Adaptant un roman de Rex Pickett (avec la collaboration de Jim Taylor pour le scénario), Alexander Payne signe une comédie douce-amère sur la quarantaine. Ce tournant déjà difficile l’est encore plus pour les deux personnages principaux Miles (Paul Giamatti) et son ami Jack (Thomas Haden) Church. Les deux sont en constat d’échec, tant professionnel qu’émotionnel. Miles est névrosé et fragile, Jack est en apparence plus solide et les deux sont donc complémentaires. Le film bien prend le temps de nous le faire découvrir au fil des rencontres et des dégustations, les deux s’en allant faire la route des vins de Californie.

Sideways avance lentement, très lentement, mais c’est un film très dense où pratiquement toutes les séquences, tous les plans et les dialogues nous apportent quelque chose sur les personnages.

À ce propos, on ne peut pas dire que le vin en soit un, mais dans cette histoire apparemment toute simple, il est néanmoins un accessoire important. Plus qu’un prétexte, il en est le moteur et l’élément unificateur de tous les personnages.
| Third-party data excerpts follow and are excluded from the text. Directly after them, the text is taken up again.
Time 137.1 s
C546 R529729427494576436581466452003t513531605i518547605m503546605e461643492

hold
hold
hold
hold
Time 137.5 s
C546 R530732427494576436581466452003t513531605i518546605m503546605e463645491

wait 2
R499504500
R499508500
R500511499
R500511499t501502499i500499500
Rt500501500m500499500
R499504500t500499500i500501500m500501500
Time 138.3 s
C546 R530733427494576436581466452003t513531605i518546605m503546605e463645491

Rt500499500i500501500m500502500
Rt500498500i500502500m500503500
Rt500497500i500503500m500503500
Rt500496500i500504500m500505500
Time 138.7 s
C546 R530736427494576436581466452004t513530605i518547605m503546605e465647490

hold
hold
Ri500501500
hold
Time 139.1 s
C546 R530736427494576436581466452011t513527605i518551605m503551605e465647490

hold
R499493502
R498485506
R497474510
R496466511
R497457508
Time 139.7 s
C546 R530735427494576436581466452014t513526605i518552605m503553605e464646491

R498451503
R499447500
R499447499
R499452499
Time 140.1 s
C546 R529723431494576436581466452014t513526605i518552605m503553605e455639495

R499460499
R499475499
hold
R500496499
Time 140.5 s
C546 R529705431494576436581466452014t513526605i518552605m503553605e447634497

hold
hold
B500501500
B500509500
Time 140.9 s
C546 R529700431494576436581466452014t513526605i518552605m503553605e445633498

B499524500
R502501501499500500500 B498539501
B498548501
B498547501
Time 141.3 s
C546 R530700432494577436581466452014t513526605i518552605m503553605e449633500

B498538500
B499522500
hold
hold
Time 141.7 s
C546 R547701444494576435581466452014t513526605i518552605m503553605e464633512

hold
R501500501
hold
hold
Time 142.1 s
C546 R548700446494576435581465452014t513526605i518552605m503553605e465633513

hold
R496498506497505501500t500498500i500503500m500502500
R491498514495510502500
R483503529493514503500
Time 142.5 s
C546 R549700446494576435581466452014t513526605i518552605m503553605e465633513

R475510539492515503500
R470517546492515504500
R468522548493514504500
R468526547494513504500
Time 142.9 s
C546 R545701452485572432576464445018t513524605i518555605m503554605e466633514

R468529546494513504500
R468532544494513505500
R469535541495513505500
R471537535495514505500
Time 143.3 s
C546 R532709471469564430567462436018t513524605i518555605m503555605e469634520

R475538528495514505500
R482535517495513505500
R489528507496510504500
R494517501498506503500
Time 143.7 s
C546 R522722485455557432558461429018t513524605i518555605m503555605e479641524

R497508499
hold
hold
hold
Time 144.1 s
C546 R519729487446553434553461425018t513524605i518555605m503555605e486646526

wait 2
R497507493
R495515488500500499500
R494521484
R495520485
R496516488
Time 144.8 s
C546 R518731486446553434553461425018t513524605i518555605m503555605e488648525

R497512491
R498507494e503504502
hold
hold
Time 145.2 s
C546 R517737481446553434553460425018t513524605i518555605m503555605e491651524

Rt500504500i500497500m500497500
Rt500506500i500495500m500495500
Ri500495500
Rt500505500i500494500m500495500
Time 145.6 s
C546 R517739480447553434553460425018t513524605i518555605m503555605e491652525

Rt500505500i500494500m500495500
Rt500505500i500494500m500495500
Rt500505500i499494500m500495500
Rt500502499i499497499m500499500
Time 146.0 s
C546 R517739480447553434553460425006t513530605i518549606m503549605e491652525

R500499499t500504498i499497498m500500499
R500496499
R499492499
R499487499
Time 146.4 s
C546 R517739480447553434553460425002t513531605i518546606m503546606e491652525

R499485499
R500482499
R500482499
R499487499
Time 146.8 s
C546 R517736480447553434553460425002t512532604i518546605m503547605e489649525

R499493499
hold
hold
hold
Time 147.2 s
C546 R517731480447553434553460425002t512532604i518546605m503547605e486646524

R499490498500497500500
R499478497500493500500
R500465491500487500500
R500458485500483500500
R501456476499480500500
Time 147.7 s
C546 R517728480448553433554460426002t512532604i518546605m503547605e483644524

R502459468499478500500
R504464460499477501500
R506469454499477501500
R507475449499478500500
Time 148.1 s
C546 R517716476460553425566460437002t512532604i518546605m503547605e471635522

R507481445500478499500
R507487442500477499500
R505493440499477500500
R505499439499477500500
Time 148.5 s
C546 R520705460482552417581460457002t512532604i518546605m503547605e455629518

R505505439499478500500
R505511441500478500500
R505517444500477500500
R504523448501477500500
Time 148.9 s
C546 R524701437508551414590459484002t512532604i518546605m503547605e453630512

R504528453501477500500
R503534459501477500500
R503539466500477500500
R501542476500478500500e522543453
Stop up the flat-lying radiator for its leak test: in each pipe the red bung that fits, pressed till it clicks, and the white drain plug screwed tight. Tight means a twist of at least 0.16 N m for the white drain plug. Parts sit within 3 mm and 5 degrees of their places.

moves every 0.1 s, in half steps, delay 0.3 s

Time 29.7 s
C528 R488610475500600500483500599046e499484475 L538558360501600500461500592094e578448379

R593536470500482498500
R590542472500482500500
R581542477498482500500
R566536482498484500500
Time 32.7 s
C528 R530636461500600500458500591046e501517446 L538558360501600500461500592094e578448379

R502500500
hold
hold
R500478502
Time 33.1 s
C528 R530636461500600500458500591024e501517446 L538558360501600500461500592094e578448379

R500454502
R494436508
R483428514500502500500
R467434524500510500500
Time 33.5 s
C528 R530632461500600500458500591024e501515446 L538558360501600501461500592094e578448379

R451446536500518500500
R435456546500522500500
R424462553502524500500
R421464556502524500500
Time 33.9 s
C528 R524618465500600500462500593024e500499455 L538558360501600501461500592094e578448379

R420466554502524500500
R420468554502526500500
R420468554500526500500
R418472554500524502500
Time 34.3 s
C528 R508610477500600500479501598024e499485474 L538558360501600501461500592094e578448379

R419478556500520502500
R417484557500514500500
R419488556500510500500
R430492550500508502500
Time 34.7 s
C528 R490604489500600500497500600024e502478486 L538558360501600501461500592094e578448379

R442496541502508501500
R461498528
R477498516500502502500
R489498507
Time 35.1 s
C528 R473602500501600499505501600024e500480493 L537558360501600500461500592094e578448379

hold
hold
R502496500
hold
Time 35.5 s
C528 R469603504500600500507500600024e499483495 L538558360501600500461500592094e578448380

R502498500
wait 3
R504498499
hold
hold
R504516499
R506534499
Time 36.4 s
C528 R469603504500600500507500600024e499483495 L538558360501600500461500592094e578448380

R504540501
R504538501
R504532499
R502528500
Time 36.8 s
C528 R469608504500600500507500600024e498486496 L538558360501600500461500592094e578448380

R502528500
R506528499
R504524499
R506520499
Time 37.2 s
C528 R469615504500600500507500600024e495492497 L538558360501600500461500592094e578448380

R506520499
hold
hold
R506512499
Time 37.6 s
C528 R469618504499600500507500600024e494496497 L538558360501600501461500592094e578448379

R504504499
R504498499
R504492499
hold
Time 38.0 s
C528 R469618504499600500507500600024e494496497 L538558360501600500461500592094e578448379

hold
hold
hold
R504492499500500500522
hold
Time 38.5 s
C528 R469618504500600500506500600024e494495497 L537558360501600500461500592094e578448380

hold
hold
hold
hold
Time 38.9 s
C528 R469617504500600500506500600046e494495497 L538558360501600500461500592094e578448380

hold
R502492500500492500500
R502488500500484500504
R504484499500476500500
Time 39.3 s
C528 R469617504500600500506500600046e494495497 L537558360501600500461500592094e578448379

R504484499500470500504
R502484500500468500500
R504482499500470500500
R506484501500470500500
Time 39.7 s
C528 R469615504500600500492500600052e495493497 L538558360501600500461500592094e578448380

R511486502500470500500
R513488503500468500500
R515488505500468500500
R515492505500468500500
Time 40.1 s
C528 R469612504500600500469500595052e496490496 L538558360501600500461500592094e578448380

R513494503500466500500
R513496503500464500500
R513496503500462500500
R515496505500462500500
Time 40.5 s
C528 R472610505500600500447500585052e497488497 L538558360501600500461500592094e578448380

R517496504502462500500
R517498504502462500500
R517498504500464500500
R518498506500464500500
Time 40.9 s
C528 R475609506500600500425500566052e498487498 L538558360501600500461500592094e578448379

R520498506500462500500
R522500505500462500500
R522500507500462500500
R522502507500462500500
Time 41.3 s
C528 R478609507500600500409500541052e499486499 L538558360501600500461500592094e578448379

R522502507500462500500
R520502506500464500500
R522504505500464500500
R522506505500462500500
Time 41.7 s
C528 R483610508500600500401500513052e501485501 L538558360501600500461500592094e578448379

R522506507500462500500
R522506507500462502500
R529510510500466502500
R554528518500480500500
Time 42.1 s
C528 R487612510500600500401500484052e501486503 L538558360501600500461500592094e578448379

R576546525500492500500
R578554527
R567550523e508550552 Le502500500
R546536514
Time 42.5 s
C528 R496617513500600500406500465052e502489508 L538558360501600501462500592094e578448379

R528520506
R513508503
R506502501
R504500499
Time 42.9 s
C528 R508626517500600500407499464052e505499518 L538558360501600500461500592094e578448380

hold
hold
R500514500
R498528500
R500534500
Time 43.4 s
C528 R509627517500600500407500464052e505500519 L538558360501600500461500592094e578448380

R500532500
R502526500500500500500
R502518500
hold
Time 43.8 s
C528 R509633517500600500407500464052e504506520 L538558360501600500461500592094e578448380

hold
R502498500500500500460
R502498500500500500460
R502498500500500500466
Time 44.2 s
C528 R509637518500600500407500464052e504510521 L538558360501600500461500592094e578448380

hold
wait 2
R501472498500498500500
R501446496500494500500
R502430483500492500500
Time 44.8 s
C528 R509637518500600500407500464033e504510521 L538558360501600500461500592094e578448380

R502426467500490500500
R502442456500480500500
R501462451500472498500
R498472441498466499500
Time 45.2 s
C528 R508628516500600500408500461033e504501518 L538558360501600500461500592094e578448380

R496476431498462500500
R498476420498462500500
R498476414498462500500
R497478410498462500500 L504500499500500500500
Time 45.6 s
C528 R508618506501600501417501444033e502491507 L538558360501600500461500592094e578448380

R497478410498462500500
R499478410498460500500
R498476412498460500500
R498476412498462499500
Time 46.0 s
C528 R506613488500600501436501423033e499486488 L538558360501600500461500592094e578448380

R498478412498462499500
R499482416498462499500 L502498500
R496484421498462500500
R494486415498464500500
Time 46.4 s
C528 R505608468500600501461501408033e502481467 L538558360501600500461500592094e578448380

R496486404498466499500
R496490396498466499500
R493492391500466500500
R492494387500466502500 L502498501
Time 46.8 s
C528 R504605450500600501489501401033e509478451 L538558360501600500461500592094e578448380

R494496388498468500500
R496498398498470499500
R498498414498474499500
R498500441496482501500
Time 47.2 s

Ainsi, la route des deux messieurs en quête de vin croise celles de Maya (Virginia Madsen), la sommelière préparant une maîtrise en technique vinicole et de Stephanie (Sandra Oh), serveuse dans un bar à vin. La première est attirée par Miles qui refuse d’y croire, la seconde succombe au charme de Jack, qui se comporte en mufle. Presque tous les moments significatifs de cette histoire se passent soit autour d’une bonne bouteille, soit lors d’une conversation sur le vin. Mieux encore : c’est le vin qui définit les deux personnages principaux. Jack dit oui à n’importe quel vin qu’on lui propose, ce qui souligne son inconstance et sa boulimie. Miles lui, en tête à tête avec Maya, lui parle de sa passion pour le Pinot, vin capricieux et élitiste et dont le raisin ne supporte pas les inconstances climatiques. C’est l’un des instants les plus romantiques du film, et ce que lui répond Maya est à la fois si simple et si juste que, lors de la sortie du film, un critique disait : “… cela devrait lui valoir un Oscar, s’il y a une justice en ce monde. ”

Déceptions, mensonges, lâchetés, etc. La peur panique du dépôt de bilan est plus que perceptible et cela aurait dû donner une comédie assez sombre. Bien au contraire, Alexander Payne n’accable pas ses personnages. Sideways est une comédie lumineuse et résolument optimiste sur l’amitié, l’amour et le bonheur de vivre même si ce n’est que par défaut. C’est aussi un film dont tous les moments, qu’ils soient saisissants d’émotion, ou des plus grotesques, sonnent étonnamment vrai. Il y a vingt ans, sortait The Big Chill – Les Copains d’Abord (Lawrence Kasdan, 1984) un film des plus pessimistes sur la trentaine. Sideways, sorti l’an dernier, viendra rassurer tous les quadragénaires d’aujourd’hui.